Usha Premachandran

Bio: Usha Premachandran is an academic researcher from University of Georgia. The author has contributed to research in topics: Methanococcales & High-performance liquid chromatography. The author has an hindex of 3, co-authored 3 publications receiving 4879 citations.

Precise Measurement of the G+C Content of Deoxyribonucleic Acid by High-Performance Liquid Chromatography

Abstract: High-performance liquid chromatography is a promising alternative for determining the G+C content of bacterial deoxyribonucleic acid (DNA). The method which we evaluated involves enzymatic degradation of the DNA to nucleosides by P1 nuclease and bovine intestinal mucosa alkaline phosphatase, separation of the nucleosides by high-performance liquid chromatography, and calculation of the G+C content from the apparent ratios of deoxyguanosine and thymidine. Because the nucleosides are released from the DNA at different rates, incomplete degradation produces large errors in the apparent G+C content. For partially purified DNA, salts are a major source of interference in degradation. However, when the salts are carefully removed, the preparation and degradation of DNA contribute little error to the determination of G+C content. This method also requires careful selection of the chromatographic conditions to ensure separation of the major nucleosides from the nucleosides of modified bases and precise control of the flow rates. Both of these conditions are achievable with standard equipment and C18 reversed-phase columns. Then the method is precise, and the relative standard deviations of replicate measurements are close to 0.1%. It is also rapid, and a single measurement requires about 15 min. It requires small amounts of sample, and the G+C content can be determined from DNA isolated from a single bacterial colony. It is not affected by contamination with ribonucleic acid. Because this method yields a direct measurement, it may also be more accurate than indirect methods, such as the buoyant density and thermal denaturation methods. In addition, for highly purified DNA, the extent of modification can be determined.

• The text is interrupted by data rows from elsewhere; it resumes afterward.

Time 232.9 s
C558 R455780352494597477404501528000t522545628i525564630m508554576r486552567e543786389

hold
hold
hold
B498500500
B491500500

Phylogeny and taxonomy of mesophilic Methanococcus spp. and comparison of rRNA, DNA hybridization, and phenotypic methods.

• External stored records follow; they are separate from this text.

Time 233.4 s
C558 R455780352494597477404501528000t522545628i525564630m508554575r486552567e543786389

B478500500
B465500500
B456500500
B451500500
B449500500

Abstract: The phylogeny and taxonomy of the mesophilic methane-producing archaea of the order Methanococcales were examined by DNA relatedness, 16S rRNA sequence analysis, cellular protein pattern, and phenotypic methods. The mesophilic species Methanococcus maripaludis, Methanococcus vannielii, Methanococcus voltaei, and “Methanococcus aeolicus” formed a deep group with 5 to 30% DNA relatedness and 92 to 96% 16S rRNA sequence similarity. Twenty-two additional isolates and Methanococcus deltae were similar to the type strain of either M. voltaei or M. maripaludis. Two isolates, strains A2 and A3, exhibited 37% DNA relatedness and 99.2% 16S rRNA sequence similarity to M. voltaei PST (T = type strain). In the absence of phenotypic differences, these organisms were assigned to M. voltaei. Similarly, four autotrophic isolates, strains C5, C6, C7, and C8, exhibited 54 to 69% DNA relatedness and 99.2% 16S rRNA sequence similarity to M. maripaludis JJT and were assigned to M. maripaludis. While these isolates were sufficiently genetically diverse to justify classification in novel species, few differences were apparent in the phenotypic properties available for measurement. Thus, the phenotypic properties of these lithotrophic archaea were highly conserved and poor indicators of genetic diversity. Partial sequencing of about 200 bases of both the 16S and 23S rRNAs of the isolates demonstrated allelic diversity within methanococcal species. This allelic diversity did not correlate with diversity measured by DNA relatedness, cellular protein pattern, and other methods. Similarly, antisera to whole cells of the type strains did not cross-react strongly to whole cells of strains that were genetically similar, and serological cross-reactivity was not a useful taxonomic method for methanococci. Lastly, on the basis of the results of 16S rRNA sequence analyses and biochemical data, the ancestor of the mesophilic methanococci may have been an autotrophic thermophile.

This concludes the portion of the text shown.